Wednesday, April 13, 2011

House Tour: Basement

Our house tour wouldn't be complete without the basement, now would it? After all, this was the part of the house that made us walk away, that prompted public ridicule, and that we had to ignore just to put in an offer on this place. The entry to the basement is right off the dining room, with the same original door and rackety old door knob that the rest of the house has. But once you start down those stairs, you realize something different is going on. Perhaps that's just your subconscious crouching pose talking...

As always, photos are courtesy of the sellers' agent. These photos are all just screen grabs off the agent's slideshow when the house was listed, by the way. I've been trimming his excited sayings from below each picture, but I thought since the basement was a special circumstance, we'd maintain the agent's proclamations. I think you'll see why.

"Wide-open layout flexible for everything except standing!"

"Technically you don't need to stand up straight to play pool or watch TV! 6'3" Man Of The House, this is your chance for air hockey!"

"No really, Lady of the House, you definitely won't feel like you're working in a dungeon if you put your home office down here!"

"Okay men, shhhhhh, here's the deal. This entire 6-foot basement thing is actually an elaborate ruse to get you out of ever doing laundry. Brilliant, right?"

So that's the basement. It's big, but not very useful for much except storage. T's looking to buy a recumbent bike. I can do Jillian down there if I keep my jumps small. But in the meantime, it's working quite nicely as a staging ground for all of our stuff. Which we don't have to give away since we can store it. On the bright side.

House Tour


  1. this house! i can't even handle it. so stunning. i love that it all worked out for you guys in the end.

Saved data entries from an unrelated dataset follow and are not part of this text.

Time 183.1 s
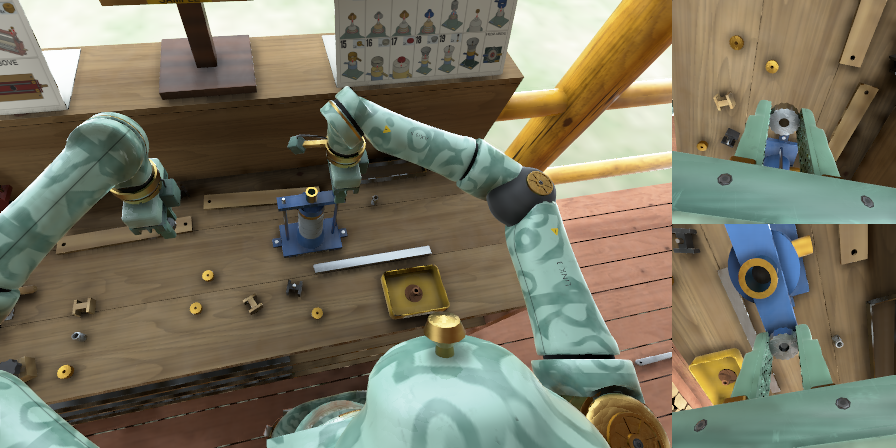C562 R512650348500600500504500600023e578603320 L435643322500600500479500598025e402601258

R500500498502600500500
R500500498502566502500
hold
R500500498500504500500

  2. Amazing! I am jealous of your storage. I also am curious to see what you do down there. I mean since the hubs doesn't fit that is your space right?

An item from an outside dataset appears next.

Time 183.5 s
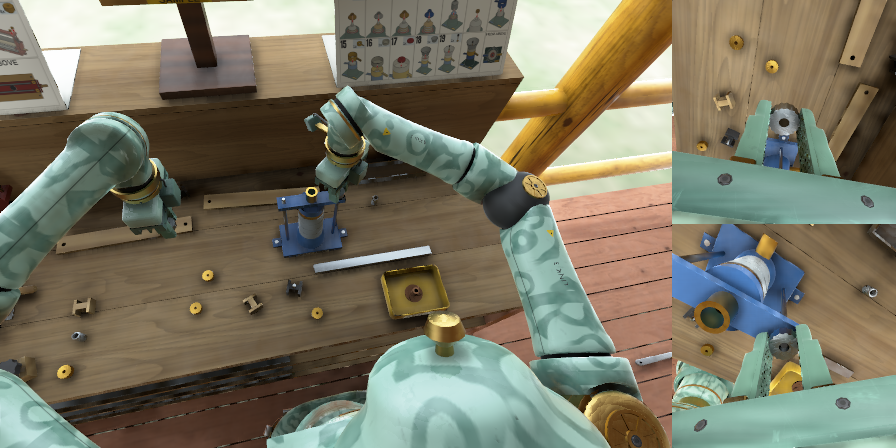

  3. You need to get a photo of T standing down there to really give us perspective!

  4. I'm telling you... Midget (ahem, "Little Person") Porn Production Set.

    Seriously. I see early retirement in your future with this one.

  5. Well since your husband is too tall for the basement maybe it can become your "woman cave"? Why do only men get to have "caves"? It does look like a great space though minus the whole height issue thing.

  6. I love the realtor commentary - hilarious in that not quite lying, not quite telling the truth way that they have. It almost passes as looking normal until you realize that a couch and washer are 3 feet tall... But what's crazy to me is that It's obvious that the former owners actually used it??

    Obviously the rest of the house more than makes up for a funky basement and having all that storage space will be great!